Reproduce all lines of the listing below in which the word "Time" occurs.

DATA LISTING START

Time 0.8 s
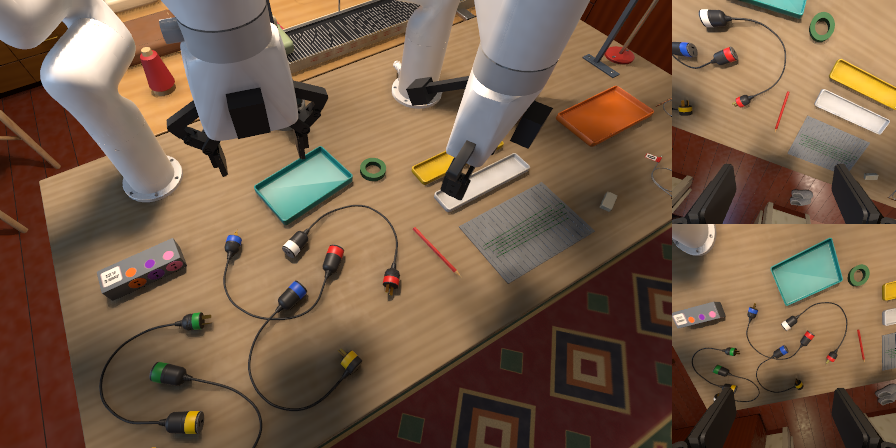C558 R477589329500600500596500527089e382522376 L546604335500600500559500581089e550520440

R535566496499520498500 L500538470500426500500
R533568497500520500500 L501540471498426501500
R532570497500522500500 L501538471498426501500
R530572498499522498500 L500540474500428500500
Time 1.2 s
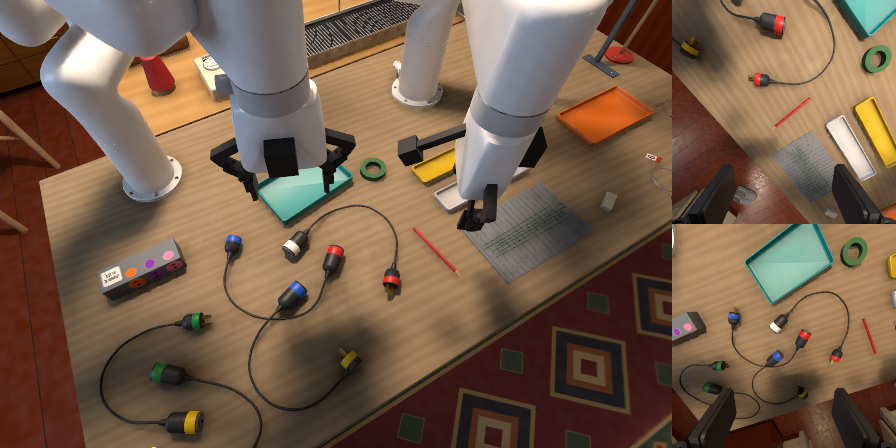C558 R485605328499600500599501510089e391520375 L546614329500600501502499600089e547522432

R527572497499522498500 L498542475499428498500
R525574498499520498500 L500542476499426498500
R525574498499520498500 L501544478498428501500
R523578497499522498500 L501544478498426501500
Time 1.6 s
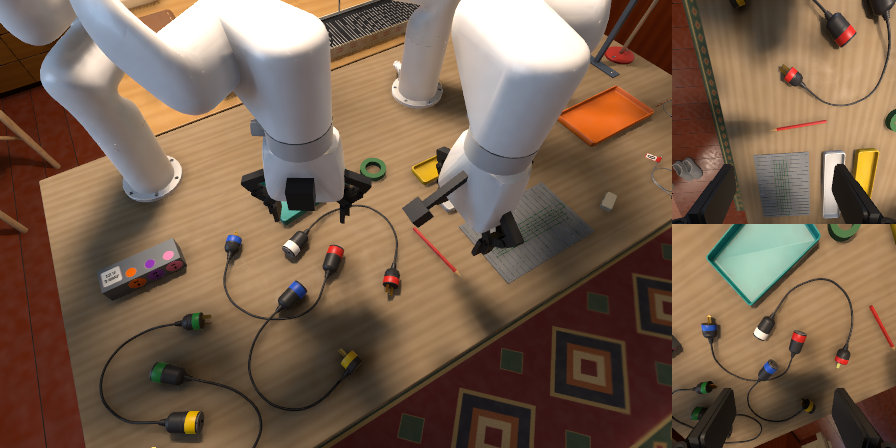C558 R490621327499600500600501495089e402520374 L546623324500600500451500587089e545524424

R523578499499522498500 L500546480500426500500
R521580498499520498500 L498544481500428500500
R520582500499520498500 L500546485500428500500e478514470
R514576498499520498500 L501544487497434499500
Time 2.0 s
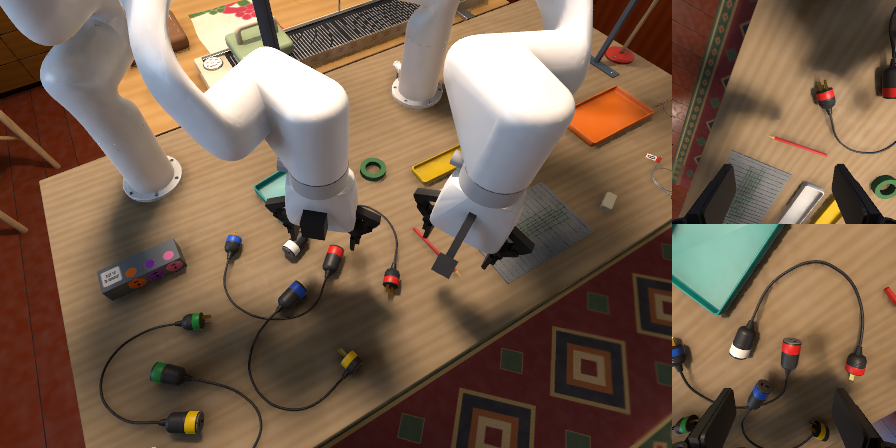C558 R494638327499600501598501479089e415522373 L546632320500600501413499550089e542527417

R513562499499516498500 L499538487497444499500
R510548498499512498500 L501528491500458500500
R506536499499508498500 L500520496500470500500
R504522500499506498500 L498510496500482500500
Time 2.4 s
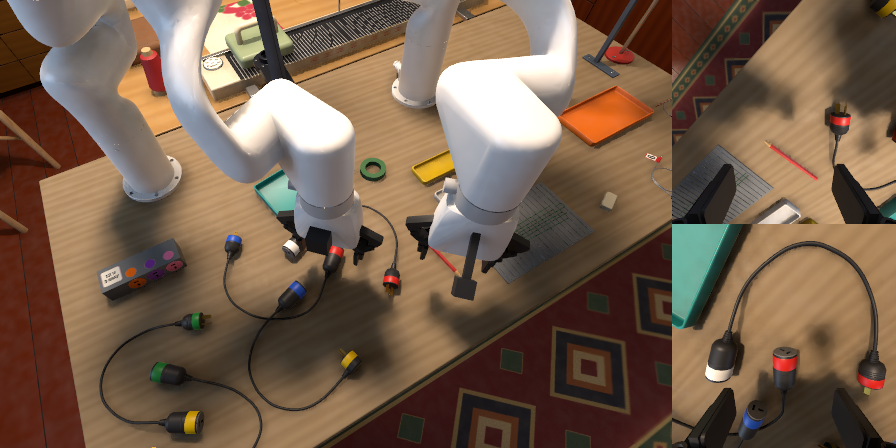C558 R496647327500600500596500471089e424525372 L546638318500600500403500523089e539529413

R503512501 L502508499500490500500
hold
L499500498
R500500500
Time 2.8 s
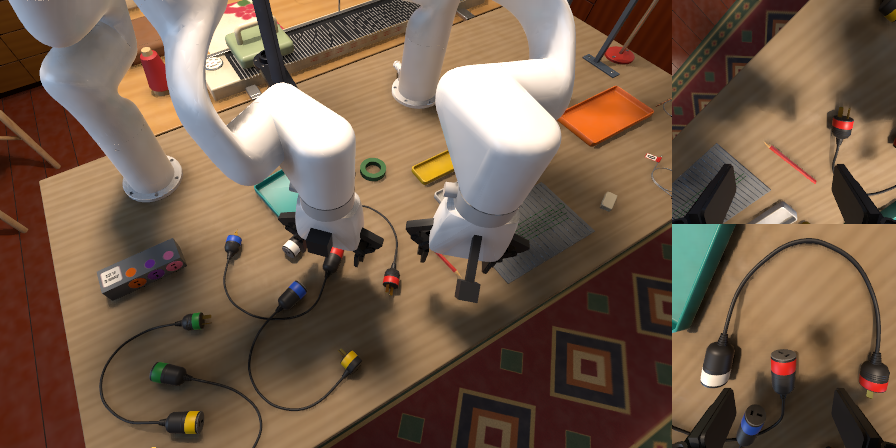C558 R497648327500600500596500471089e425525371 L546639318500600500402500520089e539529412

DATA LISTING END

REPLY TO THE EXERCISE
Time 0.8 s
Time 1.2 s
Time 1.6 s
Time 2.0 s
Time 2.4 s
Time 2.8 s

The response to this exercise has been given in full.